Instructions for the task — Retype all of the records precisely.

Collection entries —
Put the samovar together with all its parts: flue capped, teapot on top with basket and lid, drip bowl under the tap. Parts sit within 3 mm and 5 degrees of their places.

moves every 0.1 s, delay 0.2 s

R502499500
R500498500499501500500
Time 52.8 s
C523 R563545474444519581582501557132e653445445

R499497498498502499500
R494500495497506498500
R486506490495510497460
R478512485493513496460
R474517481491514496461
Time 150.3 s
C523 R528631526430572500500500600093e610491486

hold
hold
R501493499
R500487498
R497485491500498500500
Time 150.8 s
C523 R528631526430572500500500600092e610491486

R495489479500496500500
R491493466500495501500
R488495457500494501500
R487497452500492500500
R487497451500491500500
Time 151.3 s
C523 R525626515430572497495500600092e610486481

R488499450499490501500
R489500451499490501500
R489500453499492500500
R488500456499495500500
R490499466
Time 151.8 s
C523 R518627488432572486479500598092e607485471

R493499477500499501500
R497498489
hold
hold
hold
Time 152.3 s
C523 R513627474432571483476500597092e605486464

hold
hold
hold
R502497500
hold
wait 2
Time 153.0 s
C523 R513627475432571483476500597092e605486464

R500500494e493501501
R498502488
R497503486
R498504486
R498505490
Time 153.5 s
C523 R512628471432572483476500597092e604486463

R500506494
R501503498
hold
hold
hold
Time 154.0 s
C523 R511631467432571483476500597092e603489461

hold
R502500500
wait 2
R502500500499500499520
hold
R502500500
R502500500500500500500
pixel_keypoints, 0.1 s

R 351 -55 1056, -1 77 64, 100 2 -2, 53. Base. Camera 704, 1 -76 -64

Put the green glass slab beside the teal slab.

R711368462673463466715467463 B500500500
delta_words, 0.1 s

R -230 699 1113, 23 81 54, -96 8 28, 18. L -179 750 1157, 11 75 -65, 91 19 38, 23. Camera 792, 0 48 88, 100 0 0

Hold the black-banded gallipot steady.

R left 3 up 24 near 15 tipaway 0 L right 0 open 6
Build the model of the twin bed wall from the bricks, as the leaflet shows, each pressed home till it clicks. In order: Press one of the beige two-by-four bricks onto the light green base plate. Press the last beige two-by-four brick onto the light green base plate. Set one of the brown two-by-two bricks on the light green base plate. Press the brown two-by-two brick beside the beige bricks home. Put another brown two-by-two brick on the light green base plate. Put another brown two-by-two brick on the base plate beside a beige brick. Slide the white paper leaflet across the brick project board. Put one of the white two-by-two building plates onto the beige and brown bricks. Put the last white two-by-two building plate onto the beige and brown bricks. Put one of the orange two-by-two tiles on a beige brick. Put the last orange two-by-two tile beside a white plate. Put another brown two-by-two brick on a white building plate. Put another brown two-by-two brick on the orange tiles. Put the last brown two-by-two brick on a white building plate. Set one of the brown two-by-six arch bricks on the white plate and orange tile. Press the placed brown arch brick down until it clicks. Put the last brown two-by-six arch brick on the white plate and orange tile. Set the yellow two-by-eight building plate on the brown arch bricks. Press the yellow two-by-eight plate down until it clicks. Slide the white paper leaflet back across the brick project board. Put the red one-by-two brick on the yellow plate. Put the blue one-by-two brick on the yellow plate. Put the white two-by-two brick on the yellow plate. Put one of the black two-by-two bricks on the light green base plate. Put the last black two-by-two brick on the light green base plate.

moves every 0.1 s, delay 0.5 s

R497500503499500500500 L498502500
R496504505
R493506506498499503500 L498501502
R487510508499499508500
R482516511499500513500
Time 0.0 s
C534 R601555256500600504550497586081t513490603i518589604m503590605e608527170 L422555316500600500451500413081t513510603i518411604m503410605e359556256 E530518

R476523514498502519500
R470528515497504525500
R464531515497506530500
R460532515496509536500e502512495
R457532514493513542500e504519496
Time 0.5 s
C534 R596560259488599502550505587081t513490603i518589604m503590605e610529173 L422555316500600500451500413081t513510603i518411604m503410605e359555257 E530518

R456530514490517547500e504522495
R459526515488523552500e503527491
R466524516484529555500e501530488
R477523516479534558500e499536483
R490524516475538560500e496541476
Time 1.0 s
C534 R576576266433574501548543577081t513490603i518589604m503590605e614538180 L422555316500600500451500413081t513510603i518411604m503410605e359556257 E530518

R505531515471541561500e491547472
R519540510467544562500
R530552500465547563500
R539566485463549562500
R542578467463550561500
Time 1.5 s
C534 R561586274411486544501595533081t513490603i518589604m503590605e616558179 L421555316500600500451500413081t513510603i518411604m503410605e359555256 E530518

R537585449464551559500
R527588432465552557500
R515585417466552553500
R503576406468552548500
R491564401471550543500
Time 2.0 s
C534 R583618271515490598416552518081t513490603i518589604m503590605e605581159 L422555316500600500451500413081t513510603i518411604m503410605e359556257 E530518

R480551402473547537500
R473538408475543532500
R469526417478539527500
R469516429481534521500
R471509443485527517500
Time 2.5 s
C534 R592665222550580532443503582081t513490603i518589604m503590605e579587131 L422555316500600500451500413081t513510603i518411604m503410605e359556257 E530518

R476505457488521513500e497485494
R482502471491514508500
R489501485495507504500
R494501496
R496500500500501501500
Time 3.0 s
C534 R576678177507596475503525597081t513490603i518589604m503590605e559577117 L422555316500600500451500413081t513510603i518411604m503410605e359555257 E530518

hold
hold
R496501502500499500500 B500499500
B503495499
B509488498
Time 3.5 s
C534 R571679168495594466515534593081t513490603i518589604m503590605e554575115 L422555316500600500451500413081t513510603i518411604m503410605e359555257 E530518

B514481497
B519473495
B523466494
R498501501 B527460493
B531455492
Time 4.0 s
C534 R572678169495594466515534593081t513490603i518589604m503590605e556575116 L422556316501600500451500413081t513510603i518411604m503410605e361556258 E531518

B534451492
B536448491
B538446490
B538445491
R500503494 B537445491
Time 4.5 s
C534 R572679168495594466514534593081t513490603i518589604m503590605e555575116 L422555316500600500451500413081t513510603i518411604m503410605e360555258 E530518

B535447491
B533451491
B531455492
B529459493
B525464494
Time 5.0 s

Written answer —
Put the samovar together with all its parts: flue capped, teapot on top with basket and lid, drip bowl under the tap. Parts sit within 3 mm and 5 degrees of their places.

moves every 0.1 s, delay 0.2 s

R502499500
R500498500499501500500
Time 52.8 s
C523 R563545474444519581582501557132e653445445

R499497498498502499500
R494500495497506498500
R486506490495510497460
R478512485493513496460
R474517481491514496461
Time 150.3 s
C523 R528631526430572500500500600093e610491486

hold
hold
R501493499
R500487498
R497485491500498500500
Time 150.8 s
C523 R528631526430572500500500600092e610491486

R495489479500496500500
R491493466500495501500
R488495457500494501500
R487497452500492500500
R487497451500491500500
Time 151.3 s
C523 R525626515430572497495500600092e610486481

R488499450499490501500
R489500451499490501500
R489500453499492500500
R488500456499495500500
R490499466
Time 151.8 s
C523 R518627488432572486479500598092e607485471

R493499477500499501500
R497498489
hold
hold
hold
Time 152.3 s
C523 R513627474432571483476500597092e605486464

hold
hold
hold
R502497500
hold
wait 2
Time 153.0 s
C523 R513627475432571483476500597092e605486464

R500500494e493501501
R498502488
R497503486
R498504486
R498505490
Time 153.5 s
C523 R512628471432572483476500597092e604486463

R500506494
R501503498
hold
hold
hold
Time 154.0 s
C523 R511631467432571483476500597092e603489461

hold
R502500500
wait 2
R502500500499500499520
hold
R502500500
R502500500500500500500
pixel_keypoints, 0.1 s

R 351 -55 1056, -1 77 64, 100 2 -2, 53. Base. Camera 704, 1 -76 -64

Put the green glass slab beside the teal slab.

R711368462673463466715467463 B500500500
delta_words, 0.1 s

R -230 699 1113, 23 81 54, -96 8 28, 18. L -179 750 1157, 11 75 -65, 91 19 38, 23. Camera 792, 0 48 88, 100 0 0

Hold the black-banded gallipot steady.

R left 3 up 24 near 15 tipaway 0 L right 0 open 6
Build the model of the twin bed wall from the bricks, as the leaflet shows, each pressed home till it clicks. In order: Press one of the beige two-by-four bricks onto the light green base plate. Press the last beige two-by-four brick onto the light green base plate. Set one of the brown two-by-two bricks on the light green base plate. Press the brown two-by-two brick beside the beige bricks home. Put another brown two-by-two brick on the light green base plate. Put another brown two-by-two brick on the base plate beside a beige brick. Slide the white paper leaflet across the brick project board. Put one of the white two-by-two building plates onto the beige and brown bricks. Put the last white two-by-two building plate onto the beige and brown bricks. Put one of the orange two-by-two tiles on a beige brick. Put the last orange two-by-two tile beside a white plate. Put another brown two-by-two brick on a white building plate. Put another brown two-by-two brick on the orange tiles. Put the last brown two-by-two brick on a white building plate. Set one of the brown two-by-six arch bricks on the white plate and orange tile. Press the placed brown arch brick down until it clicks. Put the last brown two-by-six arch brick on the white plate and orange tile. Set the yellow two-by-eight building plate on the brown arch bricks. Press the yellow two-by-eight plate down until it clicks. Slide the white paper leaflet back across the brick project board. Put the red one-by-two brick on the yellow plate. Put the blue one-by-two brick on the yellow plate. Put the white two-by-two brick on the yellow plate. Put one of the black two-by-two bricks on the light green base plate. Put the last black two-by-two brick on the light green base plate.

moves every 0.1 s, delay 0.5 s

R497500503499500500500 L498502500
R496504505
R493506506498499503500 L498501502
R487510508499499508500
R482516511499500513500
Time 0.0 s
C534 R601555256500600504550497586081t513490603i518589604m503590605e608527170 L422555316500600500451500413081t513510603i518411604m503410605e359556256 E530518

R476523514498502519500
R470528515497504525500
R464531515497506530500
R460532515496509536500e502512495
R457532514493513542500e504519496
Time 0.5 s
C534 R596560259488599502550505587081t513490603i518589604m503590605e610529173 L422555316500600500451500413081t513510603i518411604m503410605e359555257 E530518

R456530514490517547500e504522495
R459526515488523552500e503527491
R466524516484529555500e501530488
R477523516479534558500e499536483
R490524516475538560500e496541476
Time 1.0 s
C534 R576576266433574501548543577081t513490603i518589604m503590605e614538180 L422555316500600500451500413081t513510603i518411604m503410605e359556257 E530518

R505531515471541561500e491547472
R519540510467544562500
R530552500465547563500
R539566485463549562500
R542578467463550561500
Time 1.5 s
C534 R561586274411486544501595533081t513490603i518589604m503590605e616558179 L421555316500600500451500413081t513510603i518411604m503410605e359555256 E530518

R537585449464551559500
R527588432465552557500
R515585417466552553500
R503576406468552548500
R491564401471550543500
Time 2.0 s
C534 R583618271515490598416552518081t513490603i518589604m503590605e605581159 L422555316500600500451500413081t513510603i518411604m503410605e359556257 E530518

R480551402473547537500
R473538408475543532500
R469526417478539527500
R469516429481534521500
R471509443485527517500
Time 2.5 s
C534 R592665222550580532443503582081t513490603i518589604m503590605e579587131 L422555316500600500451500413081t513510603i518411604m503410605e359556257 E530518

R476505457488521513500e497485494
R482502471491514508500
R489501485495507504500
R494501496
R496500500500501501500
Time 3.0 s
C534 R576678177507596475503525597081t513490603i518589604m503590605e559577117 L422555316500600500451500413081t513510603i518411604m503410605e359555257 E530518

hold
hold
R496501502500499500500 B500499500
B503495499
B509488498
Time 3.5 s
C534 R571679168495594466515534593081t513490603i518589604m503590605e554575115 L422555316500600500451500413081t513510603i518411604m503410605e359555257 E530518

B514481497
B519473495
B523466494
R498501501 B527460493
B531455492
Time 4.0 s
C534 R572678169495594466515534593081t513490603i518589604m503590605e556575116 L422556316501600500451500413081t513510603i518411604m503410605e361556258 E531518

B534451492
B536448491
B538446490
B538445491
R500503494 B537445491
Time 4.5 s
C534 R572679168495594466514534593081t513490603i518589604m503590605e555575116 L422555316500600500451500413081t513510603i518411604m503410605e360555258 E530518

B535447491
B533451491
B531455492
B529459493
B525464494
Time 5.0 s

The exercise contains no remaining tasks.